1. A method for generating dynamic conversational responses using multiple machine learning models, the method comprising: receiving a first user action during a conversational interaction with a user interface; determining, based on the first user action, a first feature input for a first machine learning model, wherein the first machine learning model comprises a plurality of attention layers functioning in parallel; inputting the first feature input into the first machine learning model to generate a first output from the first machine learning model, wherein the first machine learning model comprises a plurality of attention layers functioning in parallel; inputting the first output into a second machine learning model to generate a second output, wherein the second machine learning model comprises a plurality of convolutional neural networks and a Leaky Rectified Linear Unit (“LeakyReLU”) activation function; selecting a dynamic conversational response from a plurality of dynamic conversational responses based on the second output; and generating, at the user interface, the dynamic conversational response during the conversational interaction.

2. The method of embodiment 1, wherein determining, based on the first user action, a first feature input for the first machine learning model further comprises transforming text to vectors of real values.

3. The method of embodiment 2, wherein transforming text to vectors of real values comprises generating a matrix of values.

4. The method of embodiment 3, wherein the first machine learning model modifies the real values by multiplying them with weights of importance.

5. The method of any one of embodiments 1-4, wherein the first machine learning model and the second machine learning model are trained together using supervised learning.

6. The method of any one of embodiments 1-5, wherein the second machine learning model is trained on top of pre-trained word vectors for sentence-level classification tasks.

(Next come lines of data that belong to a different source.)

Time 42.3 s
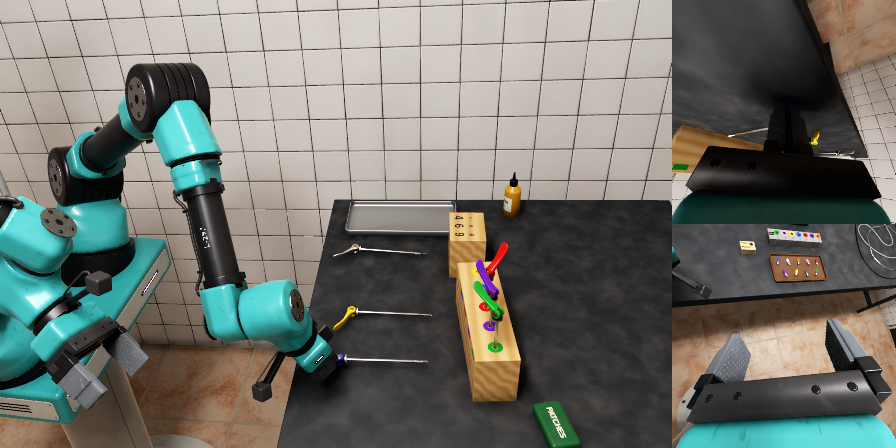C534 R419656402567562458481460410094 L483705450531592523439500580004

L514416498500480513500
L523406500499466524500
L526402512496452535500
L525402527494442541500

7. The method of any one of embodiments 1-6, wherein selecting the dynamic conversational response from the plurality of dynamic conversational responses based on the second output comprises: inputting the second output into a third machine learning model to generate a third output, wherein the third machine learning model comprises multi-modal stacking; and selecting the dynamic conversational response from the plurality of dynamic conversational responses based on the third output.

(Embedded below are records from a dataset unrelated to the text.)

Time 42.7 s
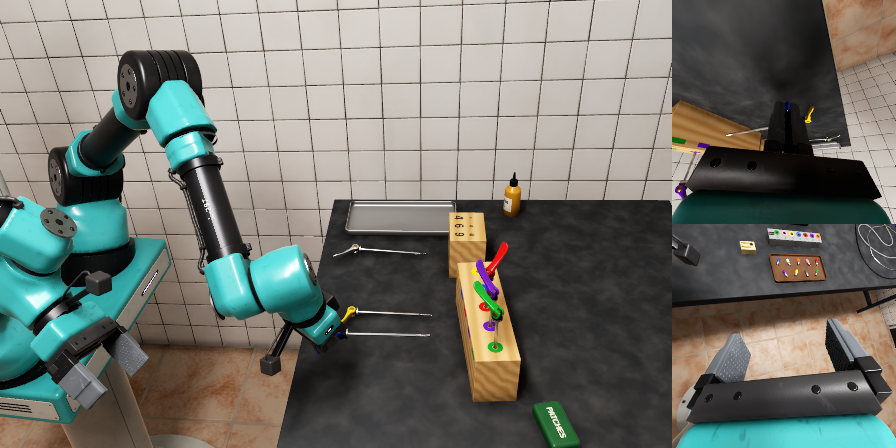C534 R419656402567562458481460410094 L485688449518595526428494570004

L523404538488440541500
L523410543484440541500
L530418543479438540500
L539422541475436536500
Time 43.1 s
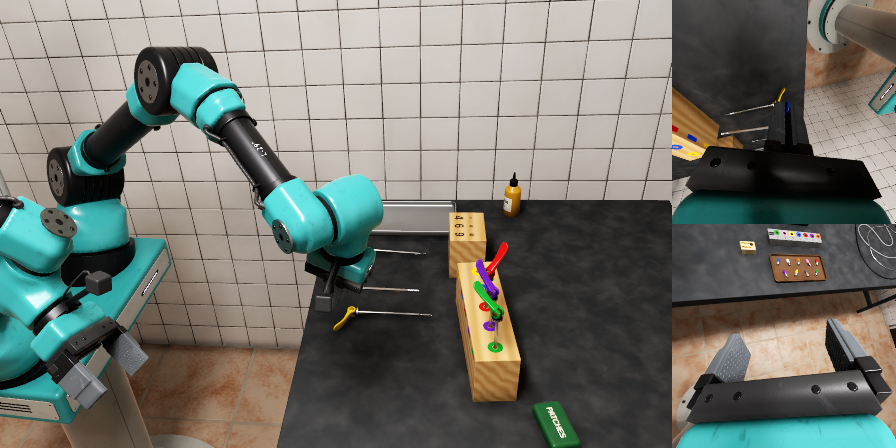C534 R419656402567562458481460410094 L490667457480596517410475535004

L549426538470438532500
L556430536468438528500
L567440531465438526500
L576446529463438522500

8. The method of any one of embodiments 1-7, wherein the first feature input is generated using Bidirectional Encoder Representations from Transformers (“BERT”).

9. The method of any one of embodiments 1-8, wherein the first feature input is generated based on textual data using natural language processing.

10. The method of any one of embodiments 1-9, wherein the plurality of convolutional neural networks comprises a first convolutional neural network having a first column size, and a second convolutional neural network having a second column size, and wherein the inputting the first output into the second machine learning model to generate the second output comprises processing the first output through the first convolutional neural network and the second convolutional neural network in parallel.

11. A method for generating dynamic conversational responses through aggregated outputs of machine learning models, the method comprising: receiving a first user action during a conversational interaction with a user interface; determining, based on the first user action, a first feature input for a first machine learning model, wherein the first machine learning model is trained using a multi-class cross entropy loss function; determining, based on the first user action, a second feature input for a second machine learning model, wherein the second machine learning model is trained using a binary cross entropy loss function; inputting the first feature input into the first machine learning model to generate a first output from the first machine learning model; inputting the first feature input into the second machine learning model to generate a second output from the second machine learning model; determining a third output based on a weighted average of the first output and the second output; selecting a subset of dynamic conversational responses from a plurality of dynamic conversational responses based on the third output; and generating, at the user interface, the subset of dynamic conversational responses during the conversational interaction.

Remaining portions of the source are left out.